Servers… Both a joy and a pain. This week my server has just been a pain though… What should’ve been a relaxing night with some easy peasy hard drive replacements quickly turned into hours of downtime and lots of yelling and screaming :(
During my holiday stay (at Tropical Islands in Germany, pictures can be found here), I decided I’d replace the last 3 500 GB drives in my server array (don’t ask me why I was thinking about my server on holiday). So, as soon as I got home, I decided to look around and order some of those beautiful WD Red drives. I considered upgrading my parity drive as well, but I’d have to buy 3 TB models and that seemed like more of a hassle than I was willing to take on at the moment. (I should have.)

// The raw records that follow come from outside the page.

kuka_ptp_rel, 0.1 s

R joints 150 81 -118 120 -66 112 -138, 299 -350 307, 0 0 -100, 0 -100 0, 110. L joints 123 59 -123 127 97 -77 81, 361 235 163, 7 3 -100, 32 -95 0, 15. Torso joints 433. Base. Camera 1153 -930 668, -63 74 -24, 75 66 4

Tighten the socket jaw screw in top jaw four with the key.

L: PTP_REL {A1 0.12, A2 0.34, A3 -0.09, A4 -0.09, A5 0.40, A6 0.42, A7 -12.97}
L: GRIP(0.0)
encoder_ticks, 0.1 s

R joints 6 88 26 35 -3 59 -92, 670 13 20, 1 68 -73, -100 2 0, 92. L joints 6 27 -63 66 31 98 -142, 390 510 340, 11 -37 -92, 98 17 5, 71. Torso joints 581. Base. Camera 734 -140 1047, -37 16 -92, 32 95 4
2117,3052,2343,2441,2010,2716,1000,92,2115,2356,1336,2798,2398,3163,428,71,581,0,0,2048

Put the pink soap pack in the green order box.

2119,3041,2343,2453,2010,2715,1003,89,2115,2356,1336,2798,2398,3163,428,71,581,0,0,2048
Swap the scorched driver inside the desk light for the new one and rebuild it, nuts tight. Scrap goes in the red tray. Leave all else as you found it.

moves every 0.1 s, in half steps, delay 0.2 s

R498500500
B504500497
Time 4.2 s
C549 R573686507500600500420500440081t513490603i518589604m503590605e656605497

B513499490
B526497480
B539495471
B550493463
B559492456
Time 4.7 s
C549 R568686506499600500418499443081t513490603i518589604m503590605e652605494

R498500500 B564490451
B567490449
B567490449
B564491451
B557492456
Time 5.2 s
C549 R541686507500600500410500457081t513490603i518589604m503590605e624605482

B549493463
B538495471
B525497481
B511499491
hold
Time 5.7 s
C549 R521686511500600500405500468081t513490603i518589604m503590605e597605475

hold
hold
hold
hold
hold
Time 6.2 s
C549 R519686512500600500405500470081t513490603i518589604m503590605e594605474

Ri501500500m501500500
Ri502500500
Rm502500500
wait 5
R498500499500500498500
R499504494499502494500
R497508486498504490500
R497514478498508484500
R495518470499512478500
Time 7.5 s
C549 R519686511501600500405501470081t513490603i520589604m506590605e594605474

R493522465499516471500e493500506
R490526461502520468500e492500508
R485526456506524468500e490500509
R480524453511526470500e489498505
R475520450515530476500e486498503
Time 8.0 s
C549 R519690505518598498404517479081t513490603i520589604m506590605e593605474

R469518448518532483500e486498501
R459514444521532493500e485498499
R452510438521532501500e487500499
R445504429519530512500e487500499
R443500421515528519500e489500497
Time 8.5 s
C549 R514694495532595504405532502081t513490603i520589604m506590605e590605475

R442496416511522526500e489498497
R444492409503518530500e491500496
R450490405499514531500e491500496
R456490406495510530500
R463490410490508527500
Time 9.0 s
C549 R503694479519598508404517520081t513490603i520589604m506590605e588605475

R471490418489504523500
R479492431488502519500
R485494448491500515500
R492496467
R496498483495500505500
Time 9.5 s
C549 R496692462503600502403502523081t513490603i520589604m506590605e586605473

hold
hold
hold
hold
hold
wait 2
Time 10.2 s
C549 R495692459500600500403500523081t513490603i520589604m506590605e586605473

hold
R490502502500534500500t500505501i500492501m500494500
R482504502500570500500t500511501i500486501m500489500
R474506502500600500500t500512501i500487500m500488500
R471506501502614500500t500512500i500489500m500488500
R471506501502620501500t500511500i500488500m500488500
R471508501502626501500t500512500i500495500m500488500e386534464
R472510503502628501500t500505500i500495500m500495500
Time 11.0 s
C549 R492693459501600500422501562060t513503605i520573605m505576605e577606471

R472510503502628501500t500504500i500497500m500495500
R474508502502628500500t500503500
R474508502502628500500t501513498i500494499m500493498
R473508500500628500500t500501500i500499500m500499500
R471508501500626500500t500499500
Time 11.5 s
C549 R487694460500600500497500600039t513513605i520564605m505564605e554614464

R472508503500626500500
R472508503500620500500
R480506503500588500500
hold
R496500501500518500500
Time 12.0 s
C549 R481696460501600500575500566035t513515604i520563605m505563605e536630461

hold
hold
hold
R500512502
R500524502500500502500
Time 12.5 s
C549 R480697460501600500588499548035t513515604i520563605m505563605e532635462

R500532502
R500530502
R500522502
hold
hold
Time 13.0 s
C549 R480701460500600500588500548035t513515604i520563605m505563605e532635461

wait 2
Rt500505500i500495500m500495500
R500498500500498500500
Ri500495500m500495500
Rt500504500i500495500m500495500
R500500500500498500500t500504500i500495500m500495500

So, the drives arrived, I ran a quick benchmark followed by a quick drive test and all seemed fine with the first drive. At this point, I decide to open up the server and replace the first 500 GB hard drive. After a lot of gymnastics (trying to read drive labels while the drives are in the drive bays) I finally figured out which drive I should replace and I went to work on that drive. I was careful not to touch any of the other cables to avoid accidentally unplugging them and I thought I had done a good job. I remember thinking: “Drive replaced, cables still connected, not much hassle so far. Let’s turn it on”. And so I did.
My good mood was rudely interrupted by a loud beep followed by three, rapid, beeps. At first, I thought it was the regular old “fan not spinning” error (I use several ways to limit fan speed) but on further inspection, I realised that the fan was spinning just fine. Things were about to turn bad…
The drive I had inserted was fine, the OS picked it up and it was performing well. One of the other drives had failed though… So I shut it back down, reconnected the old drive (the one I replaced) and replaced the failing drive with a brand new one. A parity sync is necessary at this point.. Sigh..
After replacing the “failed” drive and letting the machine run for a while I got an email from my server, emails from my server are usually bad, stating that a drive had failed. At first, I was going to dismiss it as I had just replaced one and figured the email was simply delayed. Upon closer inspection, I found out that another hard drive had failed! So I logged back into the server and inspected the problem. The new drive had failed… even though it previously passed my tests with flying colours!
Something was up… and after countless hours of fighting with my server I finally figured it out. The SATA port on the controller was faulty. It didn’t error, it didn’t smoke, it looked fine. It even held on to the cable just fine (cause of those tiny little lips on SATA cables) so it was kinda hard to find out that the SATA port was faulty.
So, with a way to reproducibly “fail” known good drives it was just a matter of plugging the SATA cable into another port and go on with my day… or so I thought…
Little did I know that my server had used up all its SATA ports! I didn’t have a single one left! In the end, I had to go out, pay way too much for a raid card that I didn’t need and work on the server till dawn in order to fix my mistakes.
Please don’t make the same mistake… make sure you have a replacement SATA port (or raid card for that matter).
Live and Learn I guess, Live. And. Learn.